Learn more: Aged Care Crisis response to Questions on Notice

Analysis of aged care as a failed complex social system

This analysis was supplied to the senate committee and has been published. 

We apply a model used by research into the failure of complex social systems to aged care. This shows how strong pressures introduced into complex social systems can make them unbalanced causing them to fail and do harm. 

They then go through repeated cycles of failure. When they fail, vested interests responsible for the strong pressures fight back to seize control and government managers respond by centralising ineffective regulation and oversight. The next cycle starts again.
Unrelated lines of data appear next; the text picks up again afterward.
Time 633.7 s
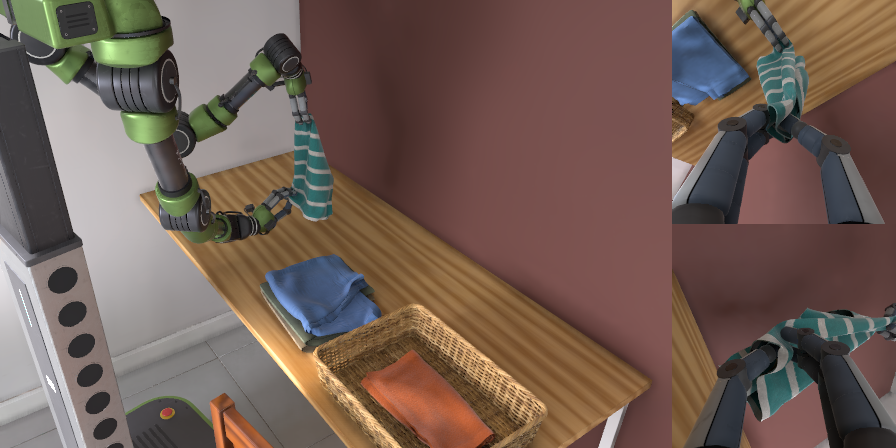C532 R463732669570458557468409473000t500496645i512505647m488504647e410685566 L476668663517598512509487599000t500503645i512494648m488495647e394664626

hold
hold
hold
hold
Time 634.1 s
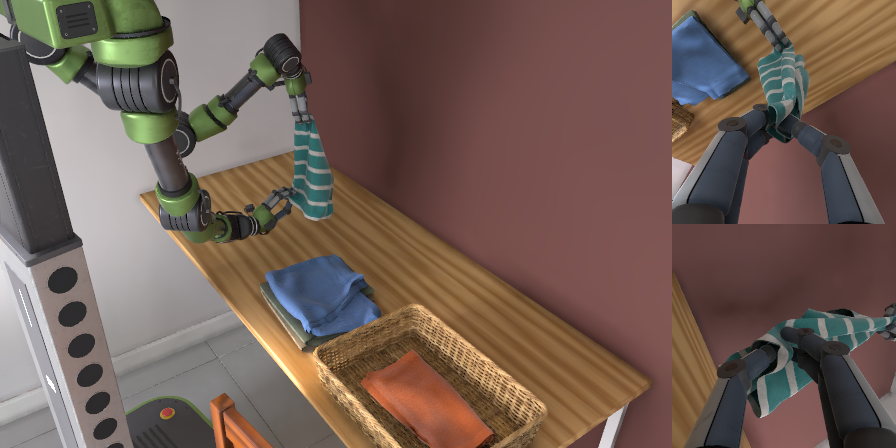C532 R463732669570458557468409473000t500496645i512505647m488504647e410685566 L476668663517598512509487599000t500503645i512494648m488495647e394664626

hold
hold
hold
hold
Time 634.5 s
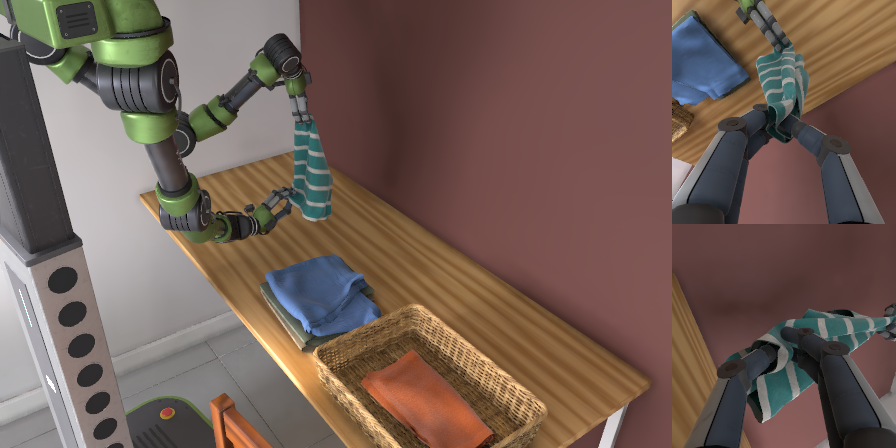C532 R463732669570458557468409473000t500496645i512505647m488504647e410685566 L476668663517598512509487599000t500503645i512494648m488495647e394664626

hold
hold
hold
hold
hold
This is the second time that we have had a major crisis of neglect and abuse in aged care. The first was in the 1980s when planned sensible reforms were abandoned as the angry community lost interest and vested interests regained control of government policy.

The studies show that there is a crucial point soon after the failures occur when vested interests are weakened and community movements can make real change. The cycles of recurrent failure have been successfully broken when strong community pressures were applied before the vested interests regained power.

Management of the systems has been decentralized into local regions and these local managers have worked closely with local communities and community organisations as well as the businesses involved. This restores balance.

Those vested interests have rapidly regrouped this time and community is being fobbed off with more snake oil. That window of opportunity is rapidly closing. If we don't come together and take strong action, it may well take another 20 years before there is another opportunity to fix the real problems in aged care and restore that balance between the interests of the community and those of the market.